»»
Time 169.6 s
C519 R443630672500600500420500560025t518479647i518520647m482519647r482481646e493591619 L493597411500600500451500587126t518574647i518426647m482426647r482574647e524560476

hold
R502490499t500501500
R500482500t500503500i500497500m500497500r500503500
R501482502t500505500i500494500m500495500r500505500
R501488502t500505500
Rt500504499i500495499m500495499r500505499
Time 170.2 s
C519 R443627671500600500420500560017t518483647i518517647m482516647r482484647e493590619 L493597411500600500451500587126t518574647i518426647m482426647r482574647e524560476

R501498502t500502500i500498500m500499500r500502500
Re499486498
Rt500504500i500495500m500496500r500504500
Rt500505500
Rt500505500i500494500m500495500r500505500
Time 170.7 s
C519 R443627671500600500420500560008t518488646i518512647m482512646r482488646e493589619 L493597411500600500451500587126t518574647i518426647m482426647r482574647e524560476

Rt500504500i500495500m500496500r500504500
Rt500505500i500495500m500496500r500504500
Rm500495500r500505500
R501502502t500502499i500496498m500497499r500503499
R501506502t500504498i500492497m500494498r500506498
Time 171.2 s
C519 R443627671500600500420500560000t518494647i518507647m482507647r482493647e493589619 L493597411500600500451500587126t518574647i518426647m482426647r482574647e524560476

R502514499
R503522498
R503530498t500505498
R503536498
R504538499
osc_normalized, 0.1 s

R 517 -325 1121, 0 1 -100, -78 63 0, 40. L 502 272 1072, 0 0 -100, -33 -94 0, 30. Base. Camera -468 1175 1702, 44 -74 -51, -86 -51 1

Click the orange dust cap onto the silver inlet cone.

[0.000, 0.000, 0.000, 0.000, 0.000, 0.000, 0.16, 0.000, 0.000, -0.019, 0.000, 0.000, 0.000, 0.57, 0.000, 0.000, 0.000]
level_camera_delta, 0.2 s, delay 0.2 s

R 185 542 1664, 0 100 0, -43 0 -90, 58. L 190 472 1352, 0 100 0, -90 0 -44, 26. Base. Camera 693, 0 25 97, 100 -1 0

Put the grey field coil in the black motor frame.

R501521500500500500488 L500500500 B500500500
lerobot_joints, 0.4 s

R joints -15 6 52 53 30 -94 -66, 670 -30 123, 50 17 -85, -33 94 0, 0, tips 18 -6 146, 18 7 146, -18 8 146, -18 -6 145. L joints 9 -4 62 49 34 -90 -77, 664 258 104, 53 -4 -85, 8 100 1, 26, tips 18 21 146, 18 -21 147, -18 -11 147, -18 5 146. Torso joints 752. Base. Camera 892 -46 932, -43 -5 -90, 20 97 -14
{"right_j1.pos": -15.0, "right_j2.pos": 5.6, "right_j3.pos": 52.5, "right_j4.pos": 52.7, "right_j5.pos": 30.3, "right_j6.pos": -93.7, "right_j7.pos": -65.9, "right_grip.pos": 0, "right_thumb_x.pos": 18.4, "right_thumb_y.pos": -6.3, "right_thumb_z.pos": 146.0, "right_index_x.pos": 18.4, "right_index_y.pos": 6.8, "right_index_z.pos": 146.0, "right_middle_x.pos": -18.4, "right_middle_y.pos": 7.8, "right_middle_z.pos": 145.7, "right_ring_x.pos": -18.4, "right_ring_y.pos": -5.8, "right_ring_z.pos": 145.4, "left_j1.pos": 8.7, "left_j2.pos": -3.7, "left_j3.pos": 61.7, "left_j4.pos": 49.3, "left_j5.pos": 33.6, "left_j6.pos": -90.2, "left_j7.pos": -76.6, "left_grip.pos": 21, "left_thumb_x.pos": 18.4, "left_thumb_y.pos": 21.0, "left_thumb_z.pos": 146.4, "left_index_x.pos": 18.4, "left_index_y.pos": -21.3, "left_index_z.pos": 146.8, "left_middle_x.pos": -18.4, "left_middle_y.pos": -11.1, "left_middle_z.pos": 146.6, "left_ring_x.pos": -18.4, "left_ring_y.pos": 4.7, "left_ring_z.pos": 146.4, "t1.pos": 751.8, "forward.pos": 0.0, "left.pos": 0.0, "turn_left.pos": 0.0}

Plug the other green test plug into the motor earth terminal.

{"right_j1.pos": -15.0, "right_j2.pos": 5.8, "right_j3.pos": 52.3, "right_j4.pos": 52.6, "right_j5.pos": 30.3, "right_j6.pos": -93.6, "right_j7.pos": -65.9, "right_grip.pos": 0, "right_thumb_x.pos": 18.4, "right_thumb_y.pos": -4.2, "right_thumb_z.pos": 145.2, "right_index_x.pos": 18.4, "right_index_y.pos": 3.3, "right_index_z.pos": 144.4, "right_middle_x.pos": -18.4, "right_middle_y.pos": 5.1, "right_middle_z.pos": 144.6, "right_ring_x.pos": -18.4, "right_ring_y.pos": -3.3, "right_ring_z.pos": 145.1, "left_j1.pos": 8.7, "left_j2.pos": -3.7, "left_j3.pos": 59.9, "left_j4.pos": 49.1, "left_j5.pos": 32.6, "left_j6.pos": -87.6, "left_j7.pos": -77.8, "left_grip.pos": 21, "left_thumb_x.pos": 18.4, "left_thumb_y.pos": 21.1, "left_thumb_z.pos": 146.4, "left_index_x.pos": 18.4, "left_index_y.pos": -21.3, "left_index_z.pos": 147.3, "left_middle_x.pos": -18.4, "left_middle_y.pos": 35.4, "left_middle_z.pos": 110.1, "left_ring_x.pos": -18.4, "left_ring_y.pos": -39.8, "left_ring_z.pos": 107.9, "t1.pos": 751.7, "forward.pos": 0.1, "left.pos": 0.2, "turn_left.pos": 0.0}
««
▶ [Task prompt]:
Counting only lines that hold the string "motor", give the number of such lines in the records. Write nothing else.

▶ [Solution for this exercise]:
2